Le sentiment de culpabilité ne lui a laissé aucun répit : "J'étais vraiment prise à la gorge, je pleurais tous les jours. Je passais la semaine à l'hôpital et un week-end sur deux, je rentrais les garder […] Je me sentais comme la pire des mères qui puissent exister, et en même temps, je devais me préparer au décès de ma propre mère". Si ces fils désormais adolescents ne lui en tiennent pas du tout rigueur, Laura, elle, estime avoir "loupé beaucoup de choses" comme "les rentrées des classes, les anniversaires ou les sorties scolaires" : "Quand toutes les mamans attendent leur enfant devant le portail de l'école, et que pour votre enfant, c'est sa grand-mère, parce que maman n'est pas là et papa travaille, je pense qu'à 3 ans, ça peut marquer […] Même simplement être là pour son enfant quand il est malade. Je pense qu'une maman, c'est un peu un gros doudou".
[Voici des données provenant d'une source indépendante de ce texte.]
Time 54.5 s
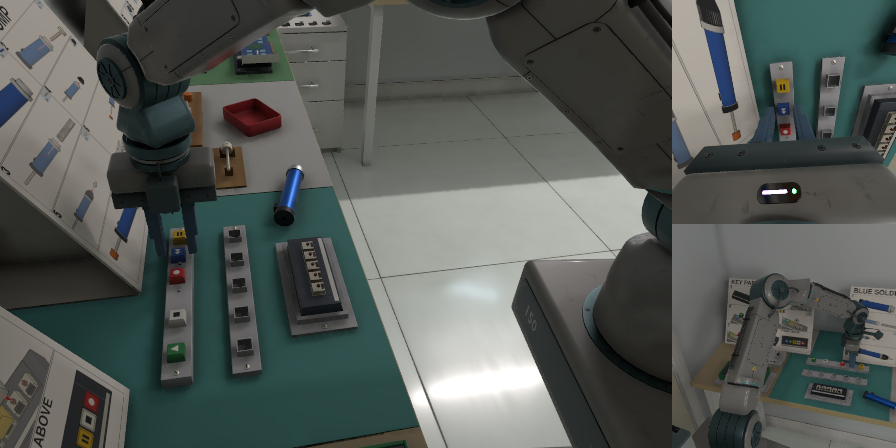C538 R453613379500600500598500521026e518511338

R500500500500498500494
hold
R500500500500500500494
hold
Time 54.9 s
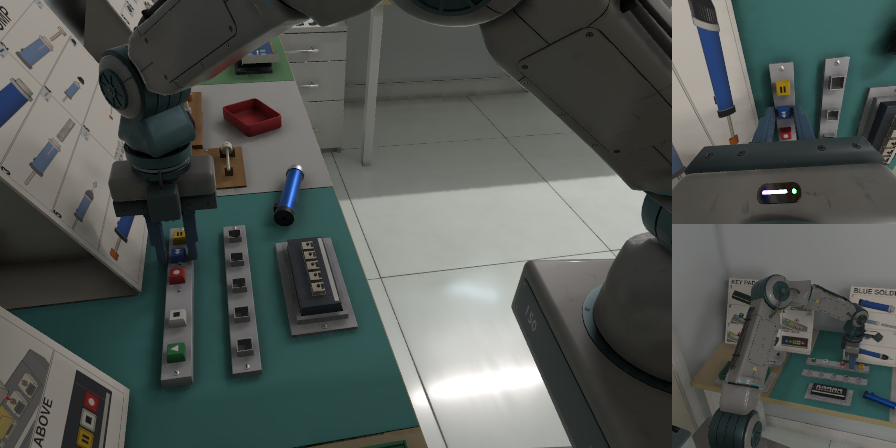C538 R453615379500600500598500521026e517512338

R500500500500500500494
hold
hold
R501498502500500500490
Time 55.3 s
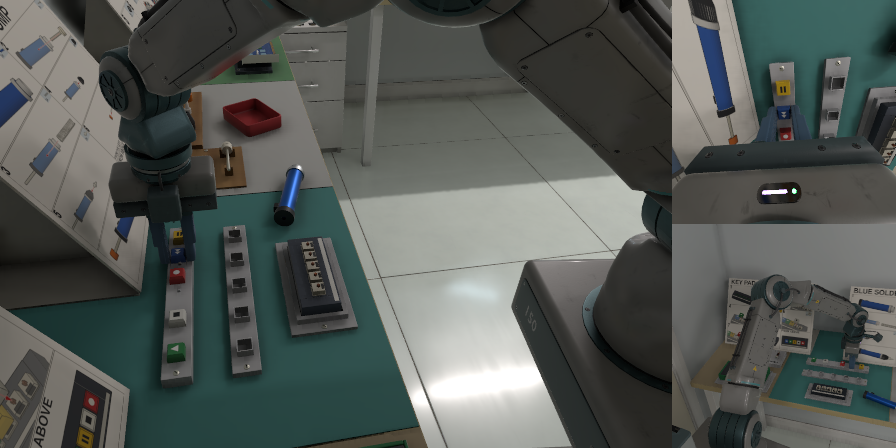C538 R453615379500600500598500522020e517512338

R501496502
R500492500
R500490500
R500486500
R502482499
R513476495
Malgré "un peu de culpabilité", Céline, elle, garde au contraire de bons souvenirs de l'année où elle a été une maman du week-end pour son fils de deux ans, avant que son père ne démissionne de son rôle. Entre sorties au cinéma et rencontres en boîtes de nuit, elle retrouvait en semaine une deuxième jeunesse, tout en sachant se consacrer pleinement à son enfant le moment venu : "J'étais en pleine forme pour lui octroyer tout le temps nécessaire sans fatigue : promenades à rallonge, préparation de bons petits plats parce que j'avais le temps, finances suffisantes pour le gâter avec des sorties coûteuses dans des parcs d'attractions par exemple. Globalement, j'étais zen sur tous les points". Et pour cause, chez elle, cette décision n'était en rien subie. Depuis l'adolescence, Céline a mis un point d'honneur à privilégier sa vie de femme, après avoir vu celle de sa mère être sacrifiée.

"Moi aussi je méritais de refaire ma vie !"
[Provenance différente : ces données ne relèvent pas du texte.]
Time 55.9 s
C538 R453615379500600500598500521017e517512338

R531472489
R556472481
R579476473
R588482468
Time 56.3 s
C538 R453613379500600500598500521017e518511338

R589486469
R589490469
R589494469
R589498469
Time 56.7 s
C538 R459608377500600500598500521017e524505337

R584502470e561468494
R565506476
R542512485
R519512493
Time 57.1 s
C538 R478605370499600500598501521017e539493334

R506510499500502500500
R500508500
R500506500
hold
"Dans mon enfance, ma mère nous avait 24h/24, nos papas ne venaient que sporadiquement quand le vent soufflait dans la bonne direction, et la pension alimentaire était une notion très vague", détaille-t-elle. Après l'avoir quittée, un homme a même lancé à sa mère qu'elle ne pouvait prétendre à avoir une relation sérieuse, à cause de ses "trois boulets à la jambe" (ndlr : ces enfants issus de précédentes unions). Témoin de cette injustice, Céline s'est promis qu'aucun homme ne lui ferait cette réflexion. "En rencontrant mon ex-mari, je lui ai bien fait comprendre qu'en cas de séparation […] il partirait également avec les enfants, car moi aussi je méritais de refaire ma vie !". Et celle-ci a joint les actes à la parole, quand l'homme a annoncé qu'il la quittait après deux ans de mariage.

Un choix presque militant lorsque l'on sait qu'hommes et femmes n'ont, à la base, pas les mêmes chances de refaire leur vie après une rupture : "Les hommes qui n'ont pas la garde des enfants, vont retrouver une compagne relativement rapidement. Pour le parent qui a la garde principale et notamment les femmes, la recomposition conjugale est beaucoup moins fréquente et beaucoup plus tardive", détaille le sociologue Gérard Neyrand. Autre inégalité : les hommes ayant la garde exclusive de leurs enfants quant à eux, "restent attractifs sur le 'marché amoureux'", contrairement aux femmes dans la même situation.

Dans d'autres cas, c'est la carrière professionnelle qui est au centre de la question, les femmes à la tête d'une famille monoparentale étant souvent perçues par les recruteurs comme peu fiables. Une situation d'autant plus problématique qu'elles sortent généralement appauvries d'une séparation. Malgré ces prises de conscience, la société semble évoluer lentement sur ce sujet tabou, comme le confirme en chiffres Gérard Neyrand : "on est passé de 8% de garde par le père dans les années 70, à 12% maintenant".